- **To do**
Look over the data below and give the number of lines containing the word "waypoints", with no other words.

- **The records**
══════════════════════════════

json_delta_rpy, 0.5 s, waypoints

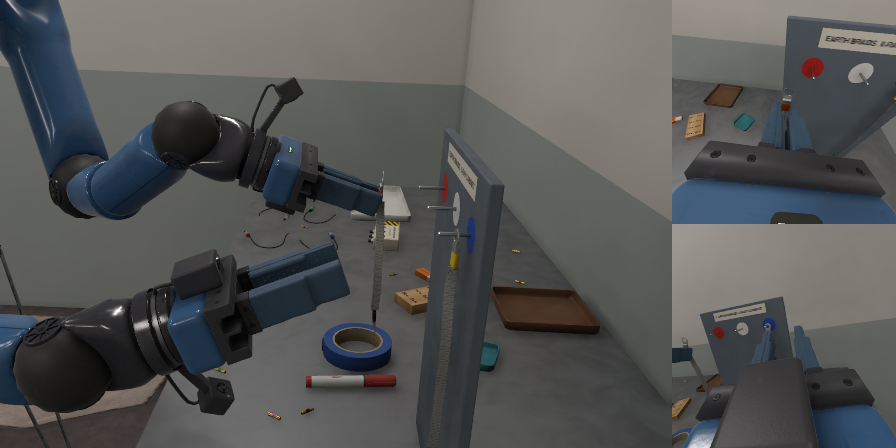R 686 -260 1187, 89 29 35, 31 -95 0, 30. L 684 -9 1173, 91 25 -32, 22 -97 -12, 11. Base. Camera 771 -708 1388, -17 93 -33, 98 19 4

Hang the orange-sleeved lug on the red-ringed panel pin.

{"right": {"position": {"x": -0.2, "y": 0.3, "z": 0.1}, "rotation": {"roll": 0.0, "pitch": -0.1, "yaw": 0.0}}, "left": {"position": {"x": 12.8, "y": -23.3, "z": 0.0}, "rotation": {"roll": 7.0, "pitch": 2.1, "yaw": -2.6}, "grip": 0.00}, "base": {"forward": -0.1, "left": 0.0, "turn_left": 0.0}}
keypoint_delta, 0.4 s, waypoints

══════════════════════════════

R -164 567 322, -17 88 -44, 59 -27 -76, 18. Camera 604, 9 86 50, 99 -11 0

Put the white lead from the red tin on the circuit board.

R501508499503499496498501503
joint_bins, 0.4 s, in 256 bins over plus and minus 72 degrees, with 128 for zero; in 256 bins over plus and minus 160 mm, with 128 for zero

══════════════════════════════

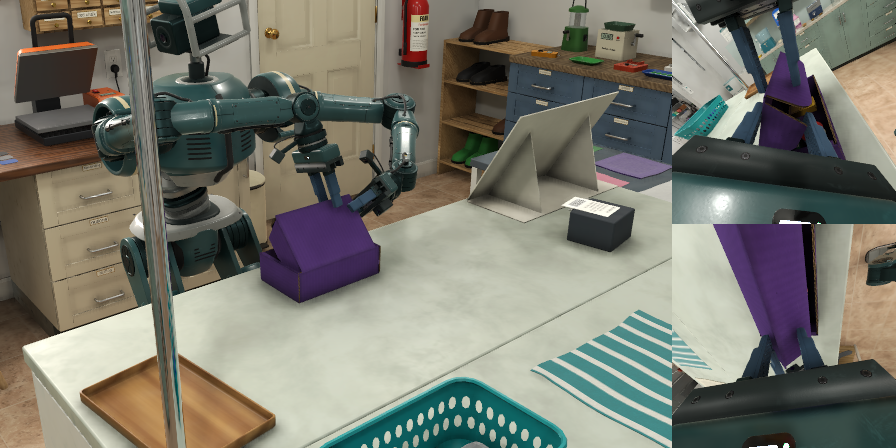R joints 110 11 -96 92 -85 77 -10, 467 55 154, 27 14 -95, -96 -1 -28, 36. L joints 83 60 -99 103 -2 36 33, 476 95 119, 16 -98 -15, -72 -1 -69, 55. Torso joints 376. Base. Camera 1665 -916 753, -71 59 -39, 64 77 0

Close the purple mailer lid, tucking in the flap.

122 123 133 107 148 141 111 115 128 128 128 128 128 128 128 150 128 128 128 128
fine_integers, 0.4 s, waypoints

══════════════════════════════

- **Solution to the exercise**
3